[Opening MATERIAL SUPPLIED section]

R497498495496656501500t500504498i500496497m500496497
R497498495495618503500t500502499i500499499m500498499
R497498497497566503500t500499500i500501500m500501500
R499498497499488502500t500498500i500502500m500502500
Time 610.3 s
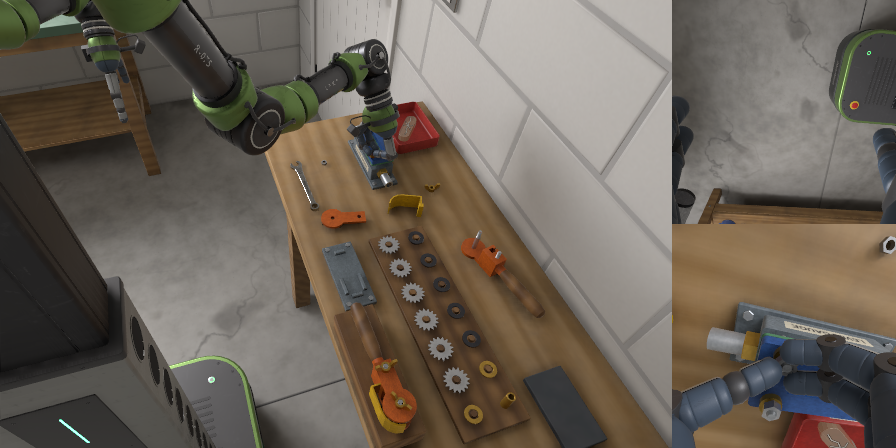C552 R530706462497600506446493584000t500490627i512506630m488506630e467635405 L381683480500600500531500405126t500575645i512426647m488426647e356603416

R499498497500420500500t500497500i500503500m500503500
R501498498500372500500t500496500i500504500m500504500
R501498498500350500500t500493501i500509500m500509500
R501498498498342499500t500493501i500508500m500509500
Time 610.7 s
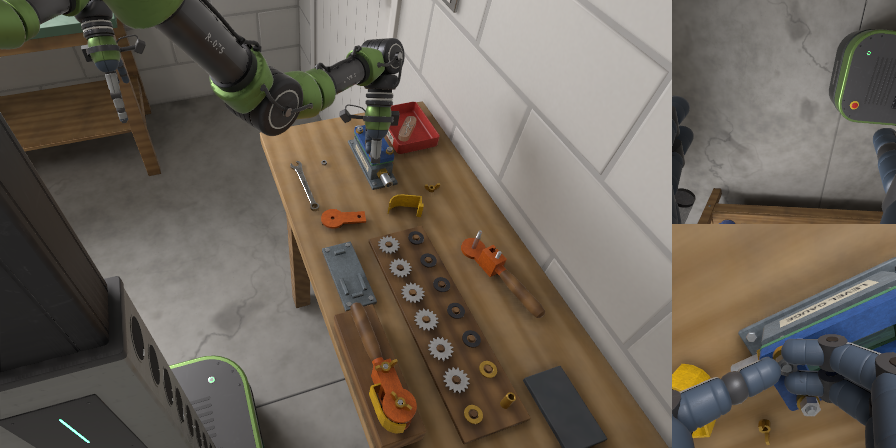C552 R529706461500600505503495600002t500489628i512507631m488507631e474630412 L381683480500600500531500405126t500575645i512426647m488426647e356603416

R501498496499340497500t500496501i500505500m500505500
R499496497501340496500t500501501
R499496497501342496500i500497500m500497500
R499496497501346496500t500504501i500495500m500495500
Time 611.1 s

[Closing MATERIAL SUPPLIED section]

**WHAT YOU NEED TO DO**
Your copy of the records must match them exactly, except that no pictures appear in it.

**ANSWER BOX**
R497498495496656501500t500504498i500496497m500496497
R497498495495618503500t500502499i500499499m500498499
R497498497497566503500t500499500i500501500m500501500
R499498497499488502500t500498500i500502500m500502500
Time 610.3 s
C552 R530706462497600506446493584000t500490627i512506630m488506630e467635405 L381683480500600500531500405126t500575645i512426647m488426647e356603416

R499498497500420500500t500497500i500503500m500503500
R501498498500372500500t500496500i500504500m500504500
R501498498500350500500t500493501i500509500m500509500
R501498498498342499500t500493501i500508500m500509500
Time 610.7 s
C552 R529706461500600505503495600002t500489628i512507631m488507631e474630412 L381683480500600500531500405126t500575645i512426647m488426647e356603416

R501498496499340497500t500496501i500505500m500505500
R499496497501340496500t500501501
R499496497501342496500i500497500m500497500
R499496497501346496500t500504501i500495500m500495500
Time 611.1 s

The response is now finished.